In my experience helping families and individuals with credit-card debt, transferring a balance often becomes a way to just manage the debt, rather than erase the debt. As Gerri Detweiler of Credit.comsays, “Don’t just take care of the payment. Take care of the debt.”  If you really want to nip it in the bud, consider working with a credit counseling agency, such as The National Foundation for Credit Counseling or Money Management International, that can help you establish an effective repayment plan. 
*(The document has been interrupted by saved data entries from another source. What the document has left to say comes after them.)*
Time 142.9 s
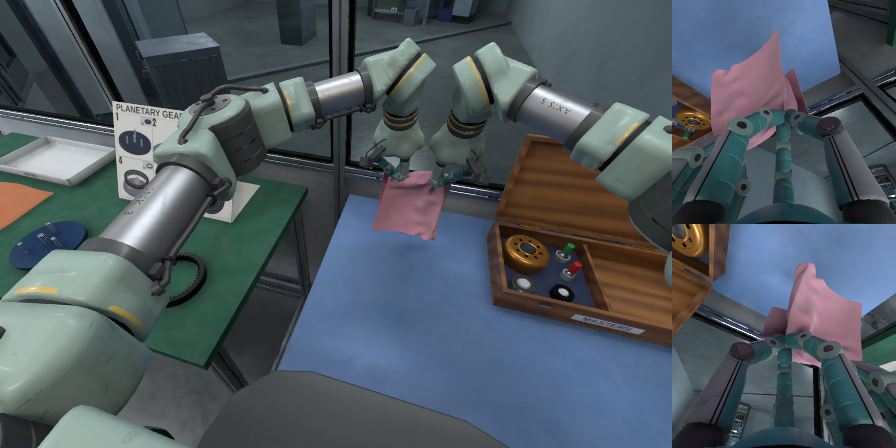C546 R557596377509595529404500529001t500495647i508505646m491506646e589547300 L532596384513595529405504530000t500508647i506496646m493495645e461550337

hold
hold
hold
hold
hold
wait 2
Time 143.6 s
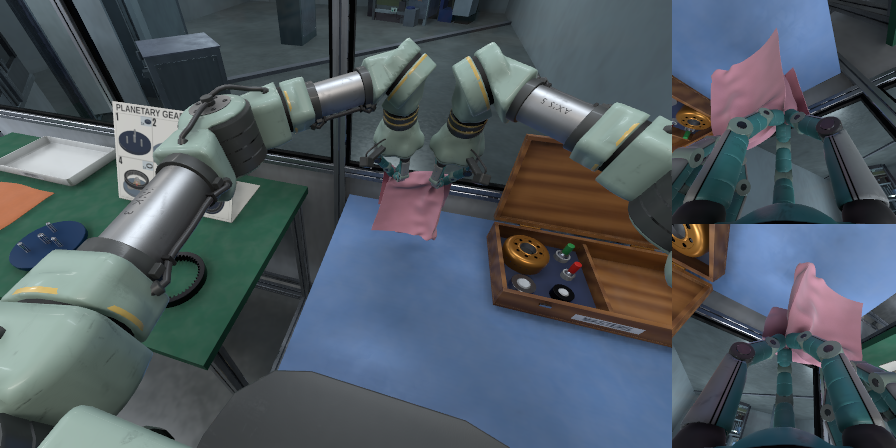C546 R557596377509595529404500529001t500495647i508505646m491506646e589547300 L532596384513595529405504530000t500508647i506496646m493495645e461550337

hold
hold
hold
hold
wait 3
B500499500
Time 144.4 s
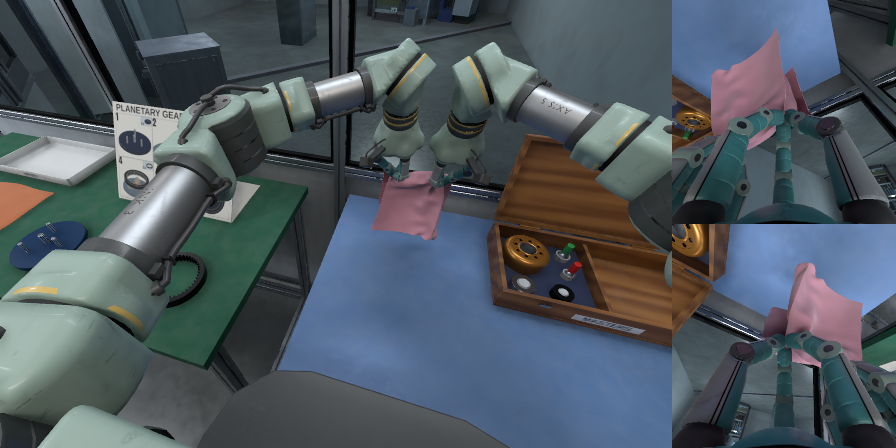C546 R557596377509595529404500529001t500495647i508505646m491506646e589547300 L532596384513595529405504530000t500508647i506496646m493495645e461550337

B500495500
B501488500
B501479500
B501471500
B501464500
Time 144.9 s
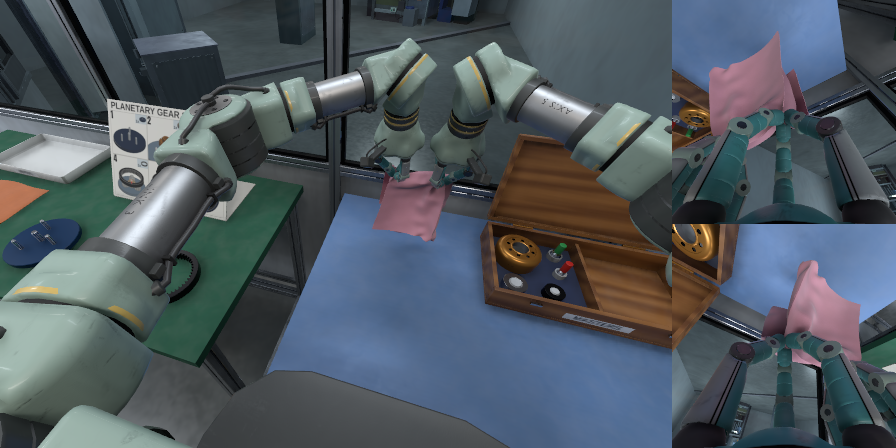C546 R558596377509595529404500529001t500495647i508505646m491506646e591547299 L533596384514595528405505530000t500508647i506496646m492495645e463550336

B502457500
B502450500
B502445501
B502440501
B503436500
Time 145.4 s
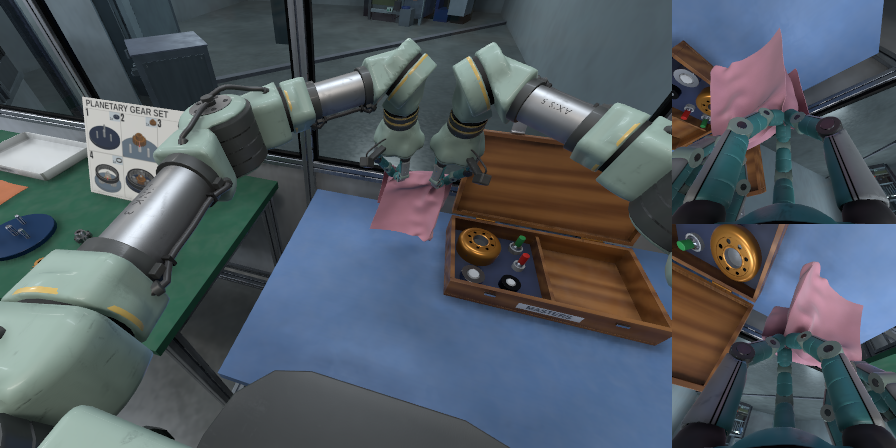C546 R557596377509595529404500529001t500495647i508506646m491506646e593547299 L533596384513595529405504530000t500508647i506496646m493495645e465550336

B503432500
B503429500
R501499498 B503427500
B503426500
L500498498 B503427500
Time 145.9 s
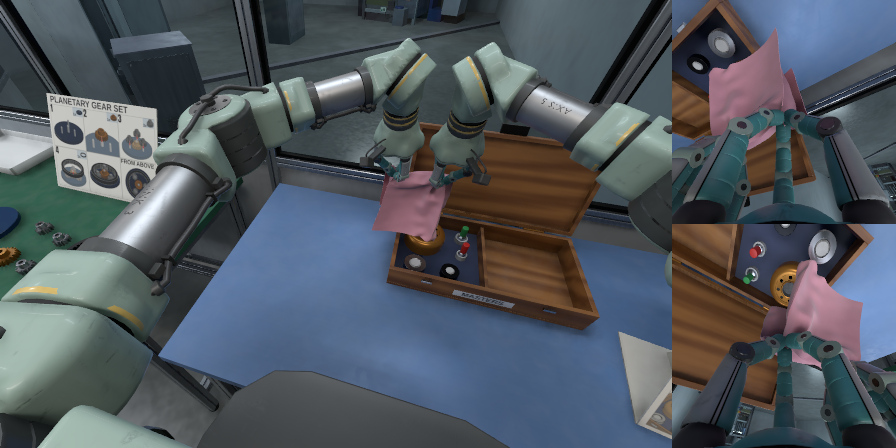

Richard asks: I started using credit cards four years ago. Recently I requested to increase my credit limit for my oldest credit card. When that happened, I received an email about a hard inquiry. I've never received a hard inquiry before and doing a little research on my own, found out it is bad. Why is this bad and how do I turn this bad to good?

When applying for new credit, either a loan or credit card, the lender will typically request to access your credit history. The act of doing so is called a “hard inquiry” and it’s often looked down upon as far as your credit score’s concerned. Why? The perception is that when you’re applying for new credit – even if it’s just an extension of existing credit – it signals that you may be in a financial bind or could have trouble paying your bills. I know – it doesn’t exactly give you the benefit of the debt. But if it does end up dinging your score, it won’t cost more than five points. Multiple hard inquiries in a short time frame – say, when you’re applying for various store cards at the mall one weekend – could do more damage.  Hard inquiries stay on your credit report for no more than 24 months, and after the first year don’t impact your score. 

And while we’re on the topic, the other type of credit inquiry is a “soft inquiry,” associated more with periodic checks, like when you or your bank reviews your credit report. Soft inquires don't affect your score.